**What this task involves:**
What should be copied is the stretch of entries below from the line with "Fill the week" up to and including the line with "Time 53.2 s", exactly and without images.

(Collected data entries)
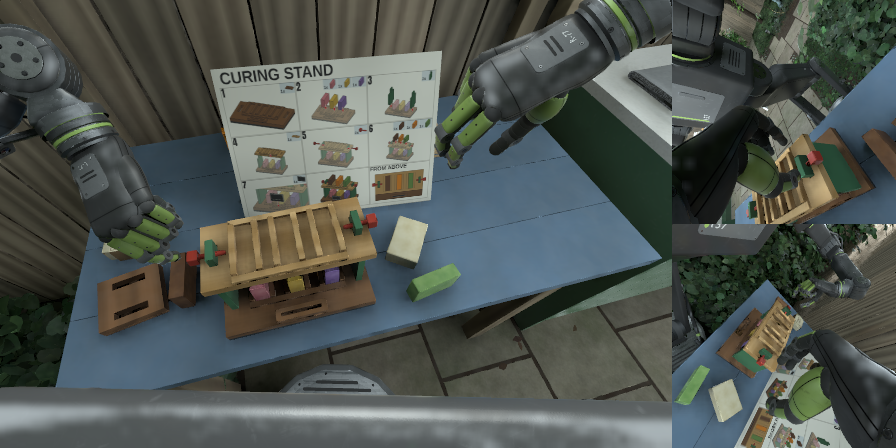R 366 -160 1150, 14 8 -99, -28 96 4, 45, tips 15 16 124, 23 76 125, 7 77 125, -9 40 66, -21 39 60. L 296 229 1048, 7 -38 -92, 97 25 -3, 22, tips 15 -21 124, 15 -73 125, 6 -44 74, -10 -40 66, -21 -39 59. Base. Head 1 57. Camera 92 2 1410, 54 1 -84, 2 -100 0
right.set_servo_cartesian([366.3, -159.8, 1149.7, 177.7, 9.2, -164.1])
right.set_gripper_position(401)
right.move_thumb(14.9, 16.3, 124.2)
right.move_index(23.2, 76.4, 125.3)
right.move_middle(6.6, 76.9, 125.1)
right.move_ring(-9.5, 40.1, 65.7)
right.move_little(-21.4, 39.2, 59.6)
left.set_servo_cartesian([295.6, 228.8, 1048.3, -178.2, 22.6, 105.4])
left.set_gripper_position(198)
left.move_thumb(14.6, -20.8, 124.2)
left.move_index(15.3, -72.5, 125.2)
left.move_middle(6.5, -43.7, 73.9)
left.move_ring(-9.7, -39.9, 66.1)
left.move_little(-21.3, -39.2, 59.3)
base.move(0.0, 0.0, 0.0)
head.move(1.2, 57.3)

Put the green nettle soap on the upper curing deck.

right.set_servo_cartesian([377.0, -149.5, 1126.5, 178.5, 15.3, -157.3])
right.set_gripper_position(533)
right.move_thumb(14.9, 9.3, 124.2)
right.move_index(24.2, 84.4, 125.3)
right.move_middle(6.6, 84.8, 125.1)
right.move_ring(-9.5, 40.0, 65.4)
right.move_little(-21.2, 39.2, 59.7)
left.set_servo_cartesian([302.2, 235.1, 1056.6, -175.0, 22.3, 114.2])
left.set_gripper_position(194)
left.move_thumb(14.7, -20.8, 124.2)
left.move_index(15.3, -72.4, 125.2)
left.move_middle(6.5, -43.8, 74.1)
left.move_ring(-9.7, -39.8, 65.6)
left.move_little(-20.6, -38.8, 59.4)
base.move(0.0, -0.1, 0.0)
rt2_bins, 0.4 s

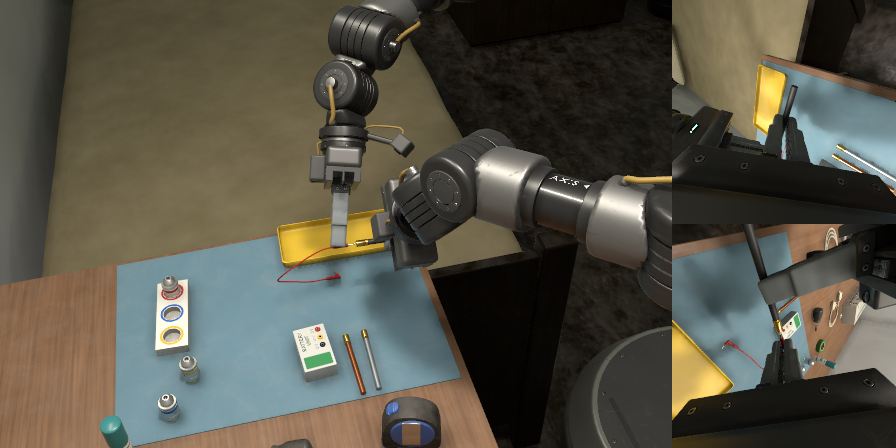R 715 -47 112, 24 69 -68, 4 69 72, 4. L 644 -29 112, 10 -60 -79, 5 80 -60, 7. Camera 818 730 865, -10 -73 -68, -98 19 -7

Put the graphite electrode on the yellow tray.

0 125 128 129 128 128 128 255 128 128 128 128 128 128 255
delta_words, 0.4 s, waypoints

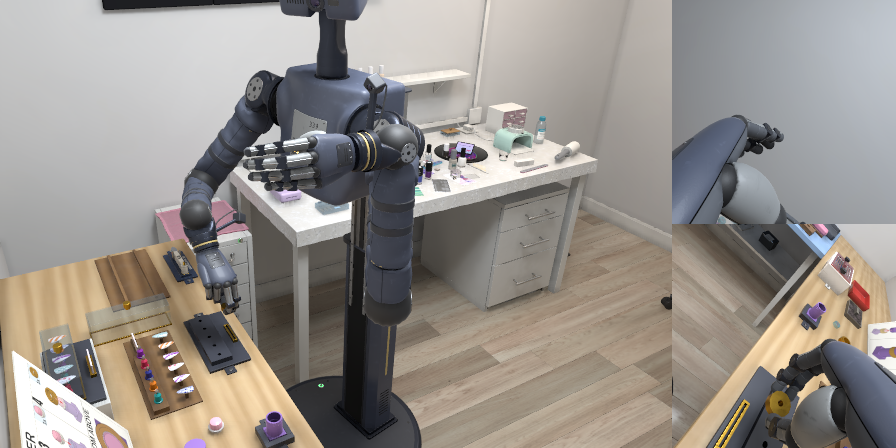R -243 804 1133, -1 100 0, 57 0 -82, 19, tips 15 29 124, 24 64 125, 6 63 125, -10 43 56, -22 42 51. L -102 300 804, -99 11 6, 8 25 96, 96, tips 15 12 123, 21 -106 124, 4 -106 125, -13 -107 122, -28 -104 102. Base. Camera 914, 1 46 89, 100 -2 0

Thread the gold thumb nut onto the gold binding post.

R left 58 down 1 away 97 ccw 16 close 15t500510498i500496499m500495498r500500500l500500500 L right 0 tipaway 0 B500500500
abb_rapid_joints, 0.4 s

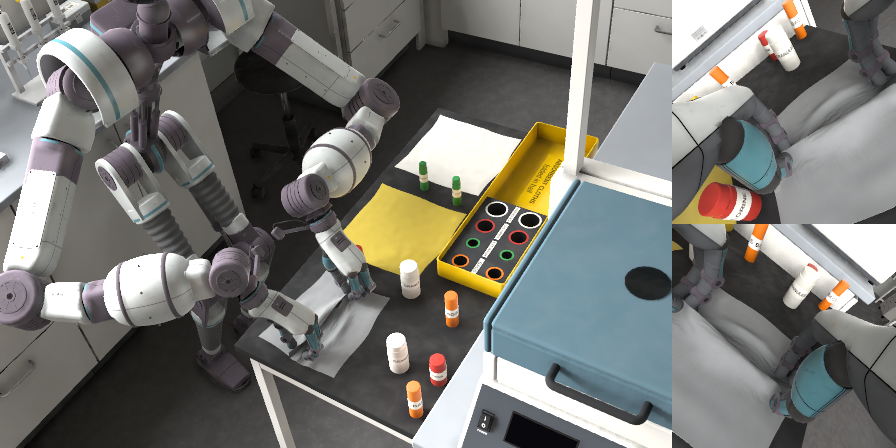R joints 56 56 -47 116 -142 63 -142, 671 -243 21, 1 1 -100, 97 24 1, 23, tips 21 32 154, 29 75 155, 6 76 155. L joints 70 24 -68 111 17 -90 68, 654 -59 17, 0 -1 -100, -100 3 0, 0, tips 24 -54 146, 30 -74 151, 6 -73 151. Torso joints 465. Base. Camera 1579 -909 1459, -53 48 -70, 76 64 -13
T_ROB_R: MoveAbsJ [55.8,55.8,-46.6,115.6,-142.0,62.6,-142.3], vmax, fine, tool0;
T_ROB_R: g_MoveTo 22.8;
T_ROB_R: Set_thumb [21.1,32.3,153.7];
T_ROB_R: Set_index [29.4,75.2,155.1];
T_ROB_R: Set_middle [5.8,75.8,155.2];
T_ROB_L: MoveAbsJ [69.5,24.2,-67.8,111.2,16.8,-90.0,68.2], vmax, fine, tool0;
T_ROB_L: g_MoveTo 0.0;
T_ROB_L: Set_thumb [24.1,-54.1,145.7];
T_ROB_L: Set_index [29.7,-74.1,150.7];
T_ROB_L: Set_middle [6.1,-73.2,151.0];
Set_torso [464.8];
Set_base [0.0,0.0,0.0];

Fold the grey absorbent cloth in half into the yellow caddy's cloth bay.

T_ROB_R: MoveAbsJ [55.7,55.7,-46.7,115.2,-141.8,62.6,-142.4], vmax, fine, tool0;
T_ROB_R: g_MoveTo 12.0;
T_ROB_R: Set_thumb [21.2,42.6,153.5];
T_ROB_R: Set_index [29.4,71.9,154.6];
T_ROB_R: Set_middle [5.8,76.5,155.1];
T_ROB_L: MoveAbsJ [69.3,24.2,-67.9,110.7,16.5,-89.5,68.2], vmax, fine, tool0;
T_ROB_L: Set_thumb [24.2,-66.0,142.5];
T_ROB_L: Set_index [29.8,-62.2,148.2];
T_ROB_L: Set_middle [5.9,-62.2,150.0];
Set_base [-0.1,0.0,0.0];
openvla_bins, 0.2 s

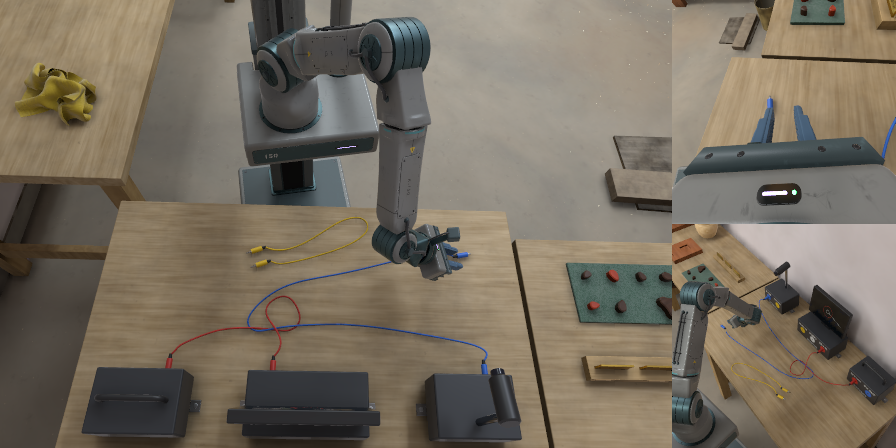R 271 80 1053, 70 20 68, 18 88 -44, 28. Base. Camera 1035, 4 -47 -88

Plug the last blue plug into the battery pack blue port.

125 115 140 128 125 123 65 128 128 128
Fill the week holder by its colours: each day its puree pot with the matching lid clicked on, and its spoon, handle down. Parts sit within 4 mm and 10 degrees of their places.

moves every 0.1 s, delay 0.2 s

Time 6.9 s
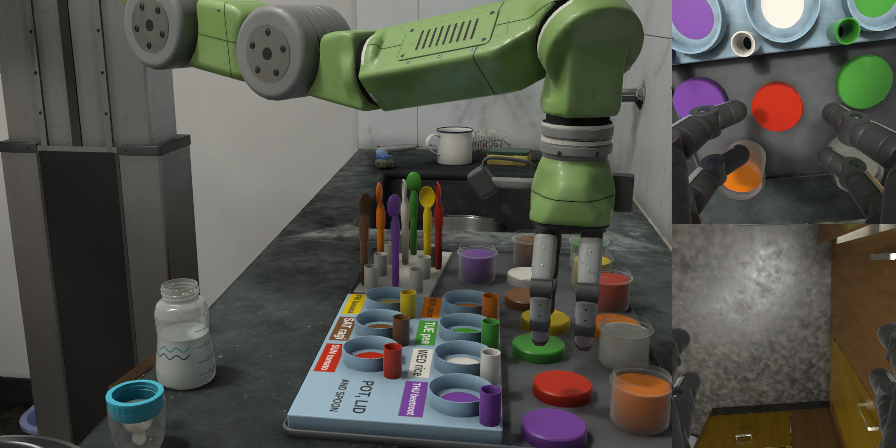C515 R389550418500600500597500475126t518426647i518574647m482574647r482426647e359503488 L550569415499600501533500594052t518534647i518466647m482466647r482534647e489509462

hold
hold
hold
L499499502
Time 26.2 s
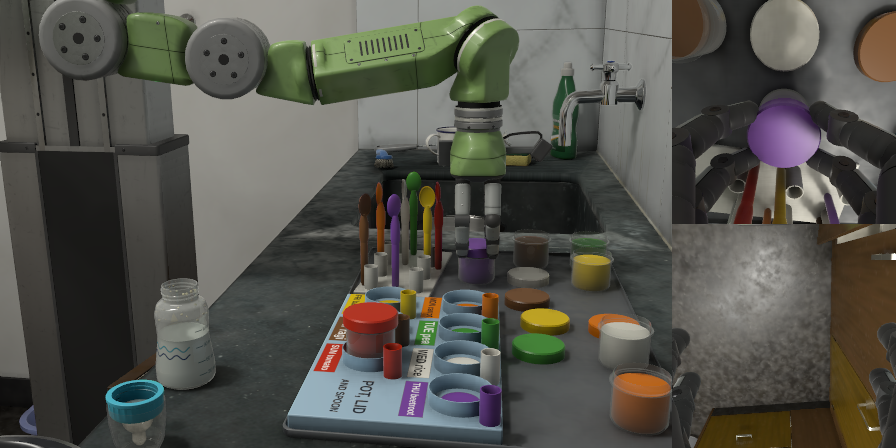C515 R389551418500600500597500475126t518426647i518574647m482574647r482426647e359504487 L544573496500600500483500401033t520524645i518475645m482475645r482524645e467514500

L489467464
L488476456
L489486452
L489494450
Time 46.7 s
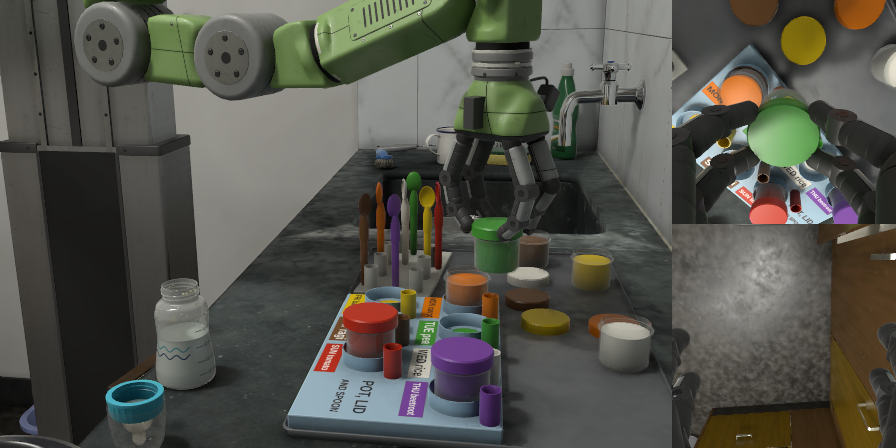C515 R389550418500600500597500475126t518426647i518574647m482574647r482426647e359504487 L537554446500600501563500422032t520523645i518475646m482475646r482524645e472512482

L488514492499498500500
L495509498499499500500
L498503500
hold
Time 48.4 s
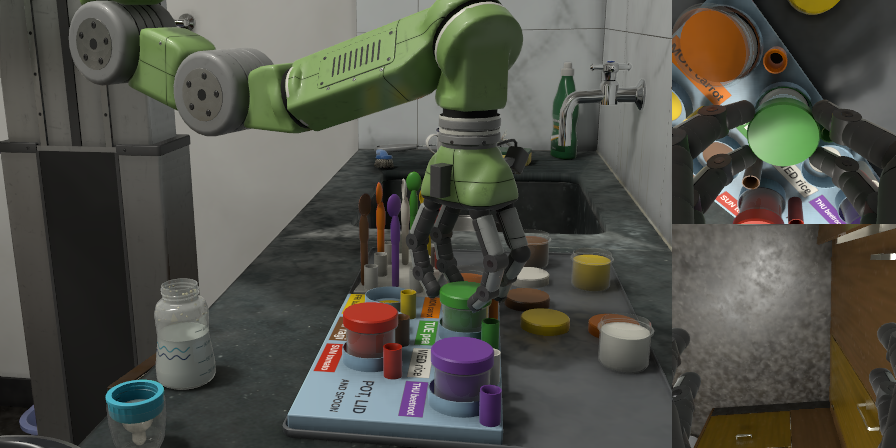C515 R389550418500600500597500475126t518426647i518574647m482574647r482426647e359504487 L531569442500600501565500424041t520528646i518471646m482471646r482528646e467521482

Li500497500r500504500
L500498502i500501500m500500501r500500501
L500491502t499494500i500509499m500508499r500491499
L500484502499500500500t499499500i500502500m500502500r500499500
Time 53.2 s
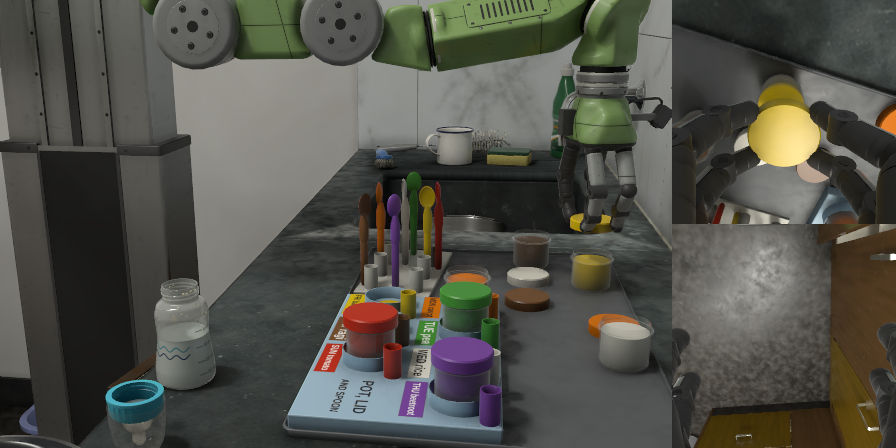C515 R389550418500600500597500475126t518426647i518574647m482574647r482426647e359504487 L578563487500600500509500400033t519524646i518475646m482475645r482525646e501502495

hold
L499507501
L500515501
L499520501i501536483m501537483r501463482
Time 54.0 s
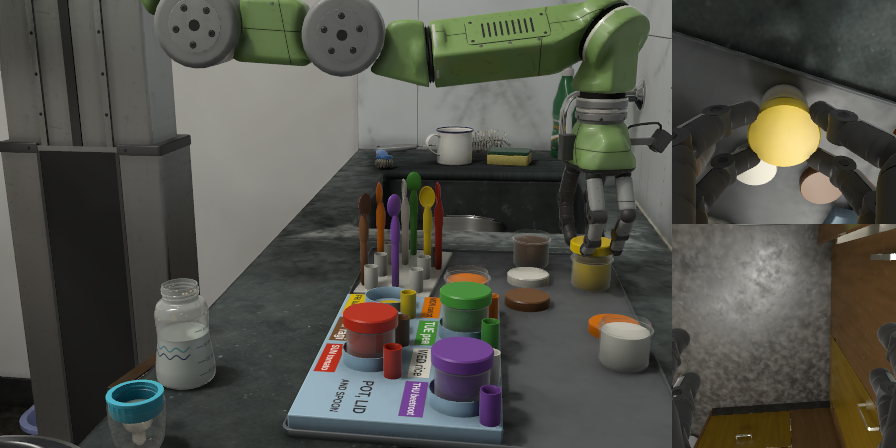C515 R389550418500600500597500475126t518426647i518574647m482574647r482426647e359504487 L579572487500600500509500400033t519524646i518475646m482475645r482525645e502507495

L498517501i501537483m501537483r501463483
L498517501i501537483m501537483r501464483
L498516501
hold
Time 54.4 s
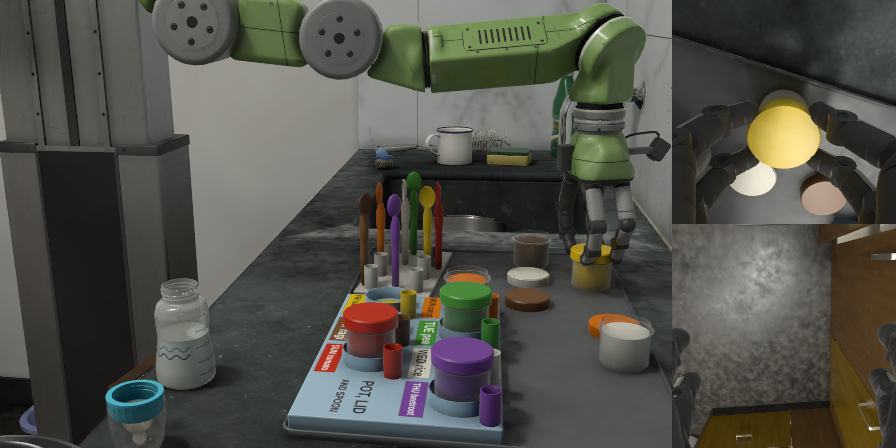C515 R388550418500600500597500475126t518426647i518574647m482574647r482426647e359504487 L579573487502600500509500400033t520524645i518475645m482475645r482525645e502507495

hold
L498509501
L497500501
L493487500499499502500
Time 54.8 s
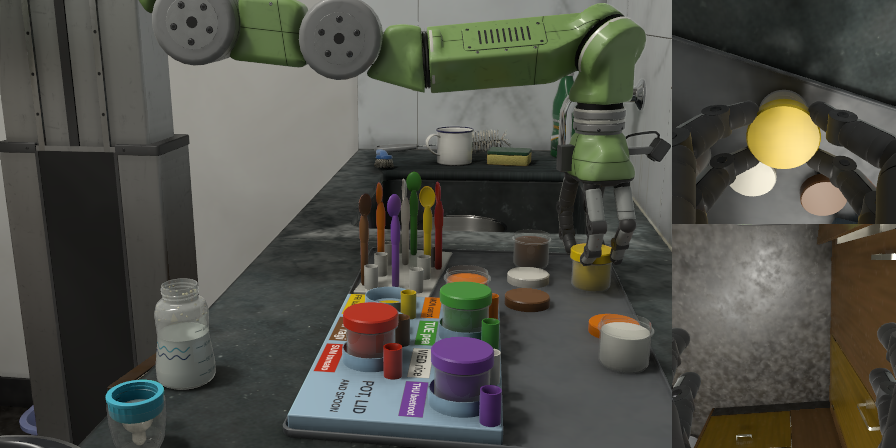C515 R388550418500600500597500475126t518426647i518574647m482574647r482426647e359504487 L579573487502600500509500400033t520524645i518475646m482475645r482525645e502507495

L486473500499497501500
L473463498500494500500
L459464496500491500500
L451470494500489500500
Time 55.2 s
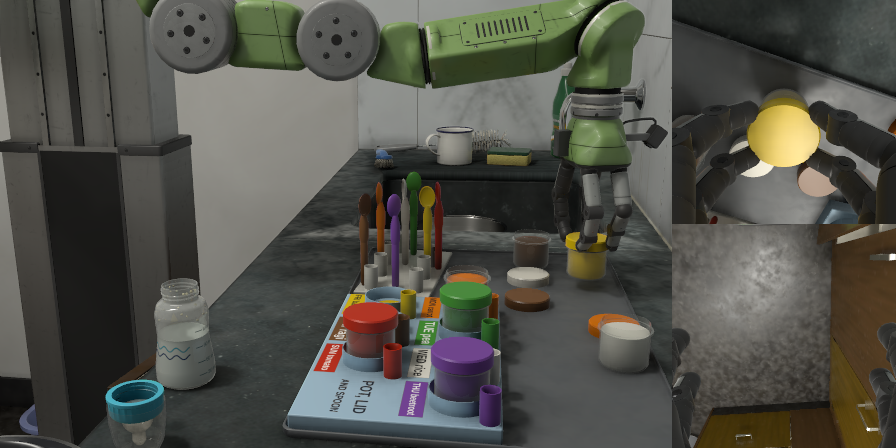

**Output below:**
Fill the week holder by its colours: each day its puree pot with the matching lid clicked on, and its spoon, handle down. Parts sit within 4 mm and 10 degrees of their places.

moves every 0.1 s, delay 0.2 s

Time 6.9 s
C515 R389550418500600500597500475126t518426647i518574647m482574647r482426647e359503488 L550569415499600501533500594052t518534647i518466647m482466647r482534647e489509462

hold
hold
hold
L499499502
Time 26.2 s
C515 R389551418500600500597500475126t518426647i518574647m482574647r482426647e359504487 L544573496500600500483500401033t520524645i518475645m482475645r482524645e467514500

L489467464
L488476456
L489486452
L489494450
Time 46.7 s
C515 R389550418500600500597500475126t518426647i518574647m482574647r482426647e359504487 L537554446500600501563500422032t520523645i518475646m482475646r482524645e472512482

L488514492499498500500
L495509498499499500500
L498503500
hold
Time 48.4 s
C515 R389550418500600500597500475126t518426647i518574647m482574647r482426647e359504487 L531569442500600501565500424041t520528646i518471646m482471646r482528646e467521482

Li500497500r500504500
L500498502i500501500m500500501r500500501
L500491502t499494500i500509499m500508499r500491499
L500484502499500500500t499499500i500502500m500502500r500499500
Time 53.2 s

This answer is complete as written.